Lactate dehydrogenase was isolated from the extreme thermophilic eubacterium Thermotoga maritima. The enzyme is stereospecific for L(+)-lactate. It represents a homotetramer of 144 kDa molecular mass, with a sedimentation coefficient of s20,w approximately 7 S. Under physiological temperature conditions, the enzyme shows high catalytic efficiency with a broad pH optimum at pH 7.0 +/- 1.0, and long-term stability up to 80 degrees C. The coenzyme, NAD+, and the effector fructose 1,6-bisphosphate [Fru(1,6)P2] increase the thermal stability: at 90 degrees C (pH 6.0), the liganded enzyme exhibits a half-life of thermal inactivation of 150 min. The enhanced rigidity of the enzyme at ambient temperature is reflected by an anomalously high stability toward guanidine denaturation: the midpoint of the equilibrium transition being 1.6 M guanidine hydrochloride.

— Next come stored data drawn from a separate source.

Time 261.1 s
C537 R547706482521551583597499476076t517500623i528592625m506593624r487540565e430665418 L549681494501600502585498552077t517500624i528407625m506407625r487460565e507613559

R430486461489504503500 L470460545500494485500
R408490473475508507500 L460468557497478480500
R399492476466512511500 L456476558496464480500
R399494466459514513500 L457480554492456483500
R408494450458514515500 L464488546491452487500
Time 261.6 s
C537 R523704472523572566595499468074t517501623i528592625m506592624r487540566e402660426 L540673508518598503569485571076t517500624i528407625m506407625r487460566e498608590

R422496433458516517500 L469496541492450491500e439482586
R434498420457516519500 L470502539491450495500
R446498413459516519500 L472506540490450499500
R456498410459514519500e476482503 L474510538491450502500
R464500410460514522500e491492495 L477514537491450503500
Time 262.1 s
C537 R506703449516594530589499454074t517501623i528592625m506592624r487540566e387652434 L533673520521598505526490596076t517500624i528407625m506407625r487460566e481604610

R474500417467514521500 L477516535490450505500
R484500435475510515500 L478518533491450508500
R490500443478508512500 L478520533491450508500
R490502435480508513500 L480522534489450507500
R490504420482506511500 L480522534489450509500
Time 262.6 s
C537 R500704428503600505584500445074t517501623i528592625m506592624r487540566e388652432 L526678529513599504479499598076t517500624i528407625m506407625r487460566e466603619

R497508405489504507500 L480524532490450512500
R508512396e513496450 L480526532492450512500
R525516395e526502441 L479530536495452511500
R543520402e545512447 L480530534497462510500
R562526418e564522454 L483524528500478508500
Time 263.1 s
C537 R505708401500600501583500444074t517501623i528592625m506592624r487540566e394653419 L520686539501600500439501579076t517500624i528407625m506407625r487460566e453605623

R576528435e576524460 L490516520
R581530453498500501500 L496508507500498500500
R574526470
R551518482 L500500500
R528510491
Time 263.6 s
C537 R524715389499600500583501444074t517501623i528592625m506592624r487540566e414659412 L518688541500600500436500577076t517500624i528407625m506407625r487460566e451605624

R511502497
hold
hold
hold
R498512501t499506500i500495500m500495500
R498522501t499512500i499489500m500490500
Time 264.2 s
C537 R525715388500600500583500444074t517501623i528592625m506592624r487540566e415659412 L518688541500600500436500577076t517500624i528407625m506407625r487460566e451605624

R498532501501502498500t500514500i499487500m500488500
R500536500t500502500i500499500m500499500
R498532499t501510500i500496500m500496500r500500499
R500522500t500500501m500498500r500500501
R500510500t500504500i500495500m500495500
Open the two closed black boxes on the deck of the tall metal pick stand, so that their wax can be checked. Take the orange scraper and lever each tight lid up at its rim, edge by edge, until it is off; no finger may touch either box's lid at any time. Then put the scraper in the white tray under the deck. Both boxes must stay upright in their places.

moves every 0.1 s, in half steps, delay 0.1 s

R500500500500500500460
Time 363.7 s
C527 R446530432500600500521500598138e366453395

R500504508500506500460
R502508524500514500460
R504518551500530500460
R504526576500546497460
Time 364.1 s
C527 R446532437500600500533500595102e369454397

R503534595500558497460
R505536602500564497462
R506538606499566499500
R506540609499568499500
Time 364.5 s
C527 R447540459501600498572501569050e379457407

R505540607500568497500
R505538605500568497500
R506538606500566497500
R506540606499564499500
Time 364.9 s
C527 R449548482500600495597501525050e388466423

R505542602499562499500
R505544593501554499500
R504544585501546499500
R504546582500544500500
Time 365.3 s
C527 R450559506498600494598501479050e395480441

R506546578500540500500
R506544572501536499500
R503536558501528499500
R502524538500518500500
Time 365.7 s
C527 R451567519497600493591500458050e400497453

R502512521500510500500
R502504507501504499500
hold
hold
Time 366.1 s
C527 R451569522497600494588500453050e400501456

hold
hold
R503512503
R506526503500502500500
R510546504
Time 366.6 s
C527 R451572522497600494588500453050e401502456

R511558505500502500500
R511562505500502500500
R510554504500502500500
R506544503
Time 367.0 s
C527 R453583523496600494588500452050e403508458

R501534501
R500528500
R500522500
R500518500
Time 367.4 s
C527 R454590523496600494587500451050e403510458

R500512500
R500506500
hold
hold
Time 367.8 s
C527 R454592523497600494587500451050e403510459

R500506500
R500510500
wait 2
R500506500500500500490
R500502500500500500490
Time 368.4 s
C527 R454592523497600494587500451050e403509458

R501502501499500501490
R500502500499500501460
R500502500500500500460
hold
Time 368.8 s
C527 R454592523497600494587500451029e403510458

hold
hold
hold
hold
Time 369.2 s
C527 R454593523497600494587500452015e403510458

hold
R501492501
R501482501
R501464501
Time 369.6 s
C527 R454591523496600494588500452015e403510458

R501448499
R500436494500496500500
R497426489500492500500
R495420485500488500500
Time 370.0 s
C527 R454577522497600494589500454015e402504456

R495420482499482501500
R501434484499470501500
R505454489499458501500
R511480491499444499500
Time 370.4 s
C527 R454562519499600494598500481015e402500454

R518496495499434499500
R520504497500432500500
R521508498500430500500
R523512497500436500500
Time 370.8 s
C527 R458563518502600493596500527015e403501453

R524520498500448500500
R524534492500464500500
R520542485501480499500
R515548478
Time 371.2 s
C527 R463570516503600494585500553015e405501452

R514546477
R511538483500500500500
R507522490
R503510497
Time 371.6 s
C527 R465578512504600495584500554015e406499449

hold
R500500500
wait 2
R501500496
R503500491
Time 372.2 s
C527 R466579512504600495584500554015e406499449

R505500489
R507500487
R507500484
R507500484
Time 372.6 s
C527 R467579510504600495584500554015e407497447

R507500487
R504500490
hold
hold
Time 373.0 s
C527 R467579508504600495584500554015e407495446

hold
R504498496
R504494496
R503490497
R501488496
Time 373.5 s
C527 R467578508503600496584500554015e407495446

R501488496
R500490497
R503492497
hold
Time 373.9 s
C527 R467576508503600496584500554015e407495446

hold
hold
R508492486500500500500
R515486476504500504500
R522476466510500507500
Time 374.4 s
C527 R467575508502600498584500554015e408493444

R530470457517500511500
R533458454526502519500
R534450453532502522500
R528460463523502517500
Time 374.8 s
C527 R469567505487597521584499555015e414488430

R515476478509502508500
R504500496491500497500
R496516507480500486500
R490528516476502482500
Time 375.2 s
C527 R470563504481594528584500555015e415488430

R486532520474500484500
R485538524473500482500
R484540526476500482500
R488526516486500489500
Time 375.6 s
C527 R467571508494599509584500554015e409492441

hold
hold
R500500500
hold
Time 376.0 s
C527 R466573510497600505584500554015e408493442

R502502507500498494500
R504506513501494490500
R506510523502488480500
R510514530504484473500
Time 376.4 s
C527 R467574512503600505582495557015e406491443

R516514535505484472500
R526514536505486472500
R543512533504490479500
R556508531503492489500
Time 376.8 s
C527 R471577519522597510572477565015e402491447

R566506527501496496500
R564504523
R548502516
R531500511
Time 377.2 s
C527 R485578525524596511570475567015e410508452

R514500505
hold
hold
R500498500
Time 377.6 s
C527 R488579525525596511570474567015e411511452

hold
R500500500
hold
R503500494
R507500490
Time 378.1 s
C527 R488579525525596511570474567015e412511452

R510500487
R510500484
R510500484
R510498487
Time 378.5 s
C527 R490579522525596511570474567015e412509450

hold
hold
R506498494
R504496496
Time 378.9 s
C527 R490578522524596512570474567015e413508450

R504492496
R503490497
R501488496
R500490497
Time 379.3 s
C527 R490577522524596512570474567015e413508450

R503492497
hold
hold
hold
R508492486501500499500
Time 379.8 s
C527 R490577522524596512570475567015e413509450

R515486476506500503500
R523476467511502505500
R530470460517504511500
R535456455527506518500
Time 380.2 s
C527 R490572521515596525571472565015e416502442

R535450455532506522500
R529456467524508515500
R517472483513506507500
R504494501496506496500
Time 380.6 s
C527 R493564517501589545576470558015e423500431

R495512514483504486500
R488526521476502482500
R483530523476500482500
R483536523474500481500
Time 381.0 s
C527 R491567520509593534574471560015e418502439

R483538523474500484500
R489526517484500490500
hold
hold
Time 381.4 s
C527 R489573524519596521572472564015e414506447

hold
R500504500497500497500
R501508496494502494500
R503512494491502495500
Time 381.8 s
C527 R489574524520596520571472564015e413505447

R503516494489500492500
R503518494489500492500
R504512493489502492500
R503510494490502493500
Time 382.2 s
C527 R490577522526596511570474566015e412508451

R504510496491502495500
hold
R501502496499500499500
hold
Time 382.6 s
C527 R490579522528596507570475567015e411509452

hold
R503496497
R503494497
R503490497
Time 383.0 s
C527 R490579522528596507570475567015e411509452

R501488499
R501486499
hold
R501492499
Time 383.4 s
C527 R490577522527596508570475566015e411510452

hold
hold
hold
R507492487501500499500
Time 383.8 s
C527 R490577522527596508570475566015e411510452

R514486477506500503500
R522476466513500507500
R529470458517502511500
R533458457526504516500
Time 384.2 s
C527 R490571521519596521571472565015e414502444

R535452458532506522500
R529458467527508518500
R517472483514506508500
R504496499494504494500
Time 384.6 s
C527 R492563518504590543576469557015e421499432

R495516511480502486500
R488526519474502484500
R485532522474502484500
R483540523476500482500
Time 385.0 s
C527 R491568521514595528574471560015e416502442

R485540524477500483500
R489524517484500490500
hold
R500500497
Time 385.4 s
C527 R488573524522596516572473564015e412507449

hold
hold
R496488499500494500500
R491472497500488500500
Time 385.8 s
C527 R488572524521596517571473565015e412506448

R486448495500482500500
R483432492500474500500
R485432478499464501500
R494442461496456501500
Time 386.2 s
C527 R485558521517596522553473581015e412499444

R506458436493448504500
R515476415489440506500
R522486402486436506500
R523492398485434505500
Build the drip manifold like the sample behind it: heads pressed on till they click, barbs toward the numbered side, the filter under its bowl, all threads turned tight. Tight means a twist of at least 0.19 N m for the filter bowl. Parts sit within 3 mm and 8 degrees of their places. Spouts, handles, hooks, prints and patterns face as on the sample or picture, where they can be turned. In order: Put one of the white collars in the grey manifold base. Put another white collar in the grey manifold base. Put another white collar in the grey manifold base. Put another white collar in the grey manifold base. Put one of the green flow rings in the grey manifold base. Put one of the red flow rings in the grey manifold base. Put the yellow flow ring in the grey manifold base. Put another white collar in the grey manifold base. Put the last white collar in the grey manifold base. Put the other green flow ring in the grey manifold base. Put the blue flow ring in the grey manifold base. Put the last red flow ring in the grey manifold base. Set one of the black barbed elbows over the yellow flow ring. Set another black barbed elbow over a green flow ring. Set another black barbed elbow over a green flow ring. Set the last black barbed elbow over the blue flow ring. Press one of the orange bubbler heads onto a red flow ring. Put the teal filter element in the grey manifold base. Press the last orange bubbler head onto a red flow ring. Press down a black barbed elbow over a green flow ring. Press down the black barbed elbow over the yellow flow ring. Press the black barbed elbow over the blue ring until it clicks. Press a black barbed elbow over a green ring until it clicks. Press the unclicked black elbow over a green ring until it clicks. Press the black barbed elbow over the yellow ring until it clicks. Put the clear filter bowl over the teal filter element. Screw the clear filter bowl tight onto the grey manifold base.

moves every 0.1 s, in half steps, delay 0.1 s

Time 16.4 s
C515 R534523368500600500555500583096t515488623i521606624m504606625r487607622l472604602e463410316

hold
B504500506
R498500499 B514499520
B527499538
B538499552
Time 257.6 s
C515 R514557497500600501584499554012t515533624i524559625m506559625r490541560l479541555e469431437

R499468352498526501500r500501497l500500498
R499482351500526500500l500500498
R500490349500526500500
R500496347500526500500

Under optimum conditions of the enzyme assay, the Michaelis constants (Km) for NADH, NAD+, pyruvate and L(+)-lactate at 55 degrees C, and in the absence of Fru(1,6)P2, are 0.03 mM, 0.09 mM, 3.7 mM and 410 mM, respectively; Fru(1,6)P2 as a positive effector shifts the Km values for pyruvate and L(+)-lactate to 0.06 mM and 25 mM, respectively. The Km values for the coenzyme are not affected. Neither Mn2+ nor other divalent cations have any activating effect. In contrast to lactate dehydrogenases from eukaryotes, the N-terminus of the enzyme from Th. maritima is not acetylated. Comparison of the 30 N-terminal amino acid residues with lactate dehydrogenase from Thermus aquaticus shows a high degree of similarity. This also holds if the two lactate dehydrogenases are compared with the glyceraldehyde-3-phosphate dehydrogenases from the same organisms.